I can't figure out a problem I am trying to solve. I have a pandas data frame coming from this:
date, id, measure, result
2016-07-11, 31, "[2, 5, 3, 3]", 1
2016-07-12, 32, "[3, 5, 3, 3]", 1
2016-07-13, 33, "[2, 1, 2, 2]", 1
2016-07-14, 34, "[2, 6, 3, 3]", 1
2016-07-15, 35, "[39, 31, 73, 34]", 0
2016-07-16, 36, "[3, 2, 3, 3]", 1
2016-07-17, 37, "[3, 8, 3, 3]", 1
Measurements column consists of arrays in string format.
I want to have a new moving-average-array
column from the past 3 measurement records, excluding those records where the result
is 0. Past 3 records mean that for id
34, the arrays of id
31,32,33 to be used.
It is about taking the average of every 1st point, 2nd point, 3rd and 4th point to have this moving-average-array
.
It is not about getting the average of 1st array, 2nd array ... and then averaging the average, no.
For the first 3 rows, because there is not enough history, I just want to use their own measurement.

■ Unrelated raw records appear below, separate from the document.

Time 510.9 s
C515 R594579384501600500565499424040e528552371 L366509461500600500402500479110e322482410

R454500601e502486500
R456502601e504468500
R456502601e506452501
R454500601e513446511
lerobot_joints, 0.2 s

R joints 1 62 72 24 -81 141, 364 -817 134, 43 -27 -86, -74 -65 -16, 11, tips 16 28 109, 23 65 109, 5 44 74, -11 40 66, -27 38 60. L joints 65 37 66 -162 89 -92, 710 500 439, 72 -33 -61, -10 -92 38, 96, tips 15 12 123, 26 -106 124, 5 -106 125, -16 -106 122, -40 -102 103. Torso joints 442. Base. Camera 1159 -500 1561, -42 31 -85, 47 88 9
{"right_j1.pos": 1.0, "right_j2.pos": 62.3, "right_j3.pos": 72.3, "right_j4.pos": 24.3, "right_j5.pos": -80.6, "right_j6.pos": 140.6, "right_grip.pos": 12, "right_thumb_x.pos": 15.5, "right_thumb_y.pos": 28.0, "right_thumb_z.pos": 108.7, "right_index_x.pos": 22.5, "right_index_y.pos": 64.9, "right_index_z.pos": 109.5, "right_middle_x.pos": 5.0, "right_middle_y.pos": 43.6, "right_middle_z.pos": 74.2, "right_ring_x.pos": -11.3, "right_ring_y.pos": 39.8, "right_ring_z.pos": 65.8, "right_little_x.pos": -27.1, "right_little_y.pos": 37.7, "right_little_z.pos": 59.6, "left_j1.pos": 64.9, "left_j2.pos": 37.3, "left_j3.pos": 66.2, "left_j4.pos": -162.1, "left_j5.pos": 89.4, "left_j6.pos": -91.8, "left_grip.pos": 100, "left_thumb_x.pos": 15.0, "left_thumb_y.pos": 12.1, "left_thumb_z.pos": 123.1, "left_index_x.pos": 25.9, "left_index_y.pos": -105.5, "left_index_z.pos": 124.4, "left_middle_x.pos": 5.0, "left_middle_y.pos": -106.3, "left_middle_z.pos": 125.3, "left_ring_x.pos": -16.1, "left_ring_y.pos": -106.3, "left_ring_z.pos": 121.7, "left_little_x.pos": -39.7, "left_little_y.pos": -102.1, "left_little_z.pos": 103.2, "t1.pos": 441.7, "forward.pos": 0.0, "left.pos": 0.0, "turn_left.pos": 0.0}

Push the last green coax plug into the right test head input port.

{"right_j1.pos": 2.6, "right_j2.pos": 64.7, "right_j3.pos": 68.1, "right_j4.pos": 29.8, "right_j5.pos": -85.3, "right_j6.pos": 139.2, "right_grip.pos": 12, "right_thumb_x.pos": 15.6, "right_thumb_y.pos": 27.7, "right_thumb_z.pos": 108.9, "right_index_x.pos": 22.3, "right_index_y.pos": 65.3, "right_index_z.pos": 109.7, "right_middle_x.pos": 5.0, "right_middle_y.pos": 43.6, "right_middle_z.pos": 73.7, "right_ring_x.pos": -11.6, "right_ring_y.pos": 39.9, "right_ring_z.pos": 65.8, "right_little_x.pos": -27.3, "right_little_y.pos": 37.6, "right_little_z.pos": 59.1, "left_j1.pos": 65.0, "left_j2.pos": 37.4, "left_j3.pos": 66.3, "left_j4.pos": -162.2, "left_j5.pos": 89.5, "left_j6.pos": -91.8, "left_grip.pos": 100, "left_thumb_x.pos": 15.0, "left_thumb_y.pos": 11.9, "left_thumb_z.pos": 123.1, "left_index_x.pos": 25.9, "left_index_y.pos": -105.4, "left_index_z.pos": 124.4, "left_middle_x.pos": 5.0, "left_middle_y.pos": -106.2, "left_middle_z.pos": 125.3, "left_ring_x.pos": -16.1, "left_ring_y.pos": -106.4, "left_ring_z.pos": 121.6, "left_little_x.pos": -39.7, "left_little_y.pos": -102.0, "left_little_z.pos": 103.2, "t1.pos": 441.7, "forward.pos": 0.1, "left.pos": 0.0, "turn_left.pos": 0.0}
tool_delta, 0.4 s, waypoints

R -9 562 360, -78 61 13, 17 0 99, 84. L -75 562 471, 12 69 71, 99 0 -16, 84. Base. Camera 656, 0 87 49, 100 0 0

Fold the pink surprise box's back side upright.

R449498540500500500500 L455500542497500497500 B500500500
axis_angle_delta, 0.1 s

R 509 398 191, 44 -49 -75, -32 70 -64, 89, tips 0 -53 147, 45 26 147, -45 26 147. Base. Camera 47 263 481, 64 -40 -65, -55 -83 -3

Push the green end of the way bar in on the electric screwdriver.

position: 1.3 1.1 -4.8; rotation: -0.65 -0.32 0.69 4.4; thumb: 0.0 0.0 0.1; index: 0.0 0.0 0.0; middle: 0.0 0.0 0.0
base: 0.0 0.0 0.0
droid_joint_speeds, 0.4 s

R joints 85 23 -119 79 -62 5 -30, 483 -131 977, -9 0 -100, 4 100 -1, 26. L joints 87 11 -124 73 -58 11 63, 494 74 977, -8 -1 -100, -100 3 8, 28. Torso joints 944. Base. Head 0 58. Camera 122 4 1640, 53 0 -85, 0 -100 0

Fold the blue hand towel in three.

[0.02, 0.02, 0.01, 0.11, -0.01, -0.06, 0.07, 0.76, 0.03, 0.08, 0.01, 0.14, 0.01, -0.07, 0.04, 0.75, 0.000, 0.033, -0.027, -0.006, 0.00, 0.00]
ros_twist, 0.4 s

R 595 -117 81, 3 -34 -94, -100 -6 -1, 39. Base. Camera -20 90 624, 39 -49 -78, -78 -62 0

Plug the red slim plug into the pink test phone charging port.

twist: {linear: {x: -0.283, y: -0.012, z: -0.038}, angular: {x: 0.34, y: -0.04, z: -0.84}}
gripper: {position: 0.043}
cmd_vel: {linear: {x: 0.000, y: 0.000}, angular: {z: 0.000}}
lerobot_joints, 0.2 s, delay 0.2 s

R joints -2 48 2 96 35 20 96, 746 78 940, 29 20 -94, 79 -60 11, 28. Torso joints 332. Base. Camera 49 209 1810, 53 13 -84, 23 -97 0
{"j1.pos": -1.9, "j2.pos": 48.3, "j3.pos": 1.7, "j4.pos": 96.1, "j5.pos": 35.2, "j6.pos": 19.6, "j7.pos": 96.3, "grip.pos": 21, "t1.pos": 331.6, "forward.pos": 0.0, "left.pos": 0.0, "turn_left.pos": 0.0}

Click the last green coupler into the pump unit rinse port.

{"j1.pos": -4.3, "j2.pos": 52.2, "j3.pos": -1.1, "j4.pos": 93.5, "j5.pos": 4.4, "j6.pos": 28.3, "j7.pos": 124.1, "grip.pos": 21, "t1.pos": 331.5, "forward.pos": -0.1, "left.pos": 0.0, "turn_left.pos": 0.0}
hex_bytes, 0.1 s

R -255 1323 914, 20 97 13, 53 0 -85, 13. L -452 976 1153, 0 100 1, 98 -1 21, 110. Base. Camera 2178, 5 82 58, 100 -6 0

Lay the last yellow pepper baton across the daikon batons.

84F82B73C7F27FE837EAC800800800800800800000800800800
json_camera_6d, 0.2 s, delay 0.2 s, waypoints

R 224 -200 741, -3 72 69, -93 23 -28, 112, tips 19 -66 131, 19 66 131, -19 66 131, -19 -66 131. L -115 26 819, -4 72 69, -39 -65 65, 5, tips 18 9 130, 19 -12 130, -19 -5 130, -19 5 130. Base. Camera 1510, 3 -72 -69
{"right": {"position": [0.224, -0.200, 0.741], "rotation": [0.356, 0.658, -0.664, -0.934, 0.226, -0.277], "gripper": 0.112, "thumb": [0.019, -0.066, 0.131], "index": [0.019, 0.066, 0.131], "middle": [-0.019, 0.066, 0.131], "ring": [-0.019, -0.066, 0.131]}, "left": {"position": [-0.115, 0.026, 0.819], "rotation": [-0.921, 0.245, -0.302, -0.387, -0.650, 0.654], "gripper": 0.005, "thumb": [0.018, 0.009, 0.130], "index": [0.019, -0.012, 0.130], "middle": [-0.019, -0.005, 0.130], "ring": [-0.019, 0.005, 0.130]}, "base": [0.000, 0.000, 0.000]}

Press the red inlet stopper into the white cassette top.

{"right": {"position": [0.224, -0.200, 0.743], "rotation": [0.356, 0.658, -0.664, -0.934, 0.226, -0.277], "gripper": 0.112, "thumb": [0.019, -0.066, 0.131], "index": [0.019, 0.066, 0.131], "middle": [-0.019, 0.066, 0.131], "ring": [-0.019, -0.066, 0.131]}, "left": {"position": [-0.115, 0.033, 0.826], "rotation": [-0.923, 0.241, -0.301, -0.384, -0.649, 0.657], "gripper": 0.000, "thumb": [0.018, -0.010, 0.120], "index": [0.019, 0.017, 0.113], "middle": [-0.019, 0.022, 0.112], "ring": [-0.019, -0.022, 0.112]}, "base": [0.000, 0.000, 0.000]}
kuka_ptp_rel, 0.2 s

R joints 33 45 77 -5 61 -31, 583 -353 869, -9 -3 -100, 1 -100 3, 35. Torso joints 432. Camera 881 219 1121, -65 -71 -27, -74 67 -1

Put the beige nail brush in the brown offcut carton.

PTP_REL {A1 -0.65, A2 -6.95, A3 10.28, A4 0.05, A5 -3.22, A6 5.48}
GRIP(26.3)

So the solution should look like this:
date, id, measure, result . Solution
2016-07-11, 31, "[2, 5, 3, 3]", 1, "[2, 5, 3, 3]"
2016-07-12, 32, "[3, 5, 3, 3]", 1, "[3, 5, 3, 3]"
2016-07-13, 33, "[2, 1, 2, 2]", 1, "[2, 1, 2, 2]"
2016-07-14, 34, "[2, 6, 3, 3]", 1, "[2.3, 3.6, 2.6, 2.6]"
2016-07-15, 35, "[39, 31, 73, 34]", 0, "[2.3, 4, 2.6, 2.6]"
2016-07-16, 36, "[3, 2, 3, 3]", 1, "[2.3, 4, 2.6, 2.6]"
2016-07-17, 37, "[3, 8, 3, 3]", 1, "[2.3, 3, 2.6, 2.6]"
The real data is bigger. result
0 may repeat 2 or more times after each other also. I think it will be about keeping a track of previous OK result
s properly getting those averages. I spent time but I could not.
I am posting the dataframe here:
mydict = {'date': {0: '2016-07-11',
1: '2016-07-12',
2: '2016-07-13',
3: '2016-07-14',
4: '2016-07-15',
5: '2016-07-16',
6: '2016-07-17'},
'id': {0: 31, 1: 32, 2: 33, 3: 34, 4: 35, 5: 36, 6: 37},
'measure': {0: '[2, 5, 3, 3]',
1: '[3, 5, 3, 3]',
2: '[2, 1, 2, 2]',
3: '[2, 6, 3, 3]',
4: '[39, 31, 73, 34]',
5: '[3, 2, 3, 3]',
6: '[3, 8, 3, 3]'},
'result': {0: 1, 1: 1, 2: 1, 3: 1, 4: 0, 5: 1, 6: 1}}
df = pd.DataFrame(mydict)
Thank you for giving directions or pointing out how to.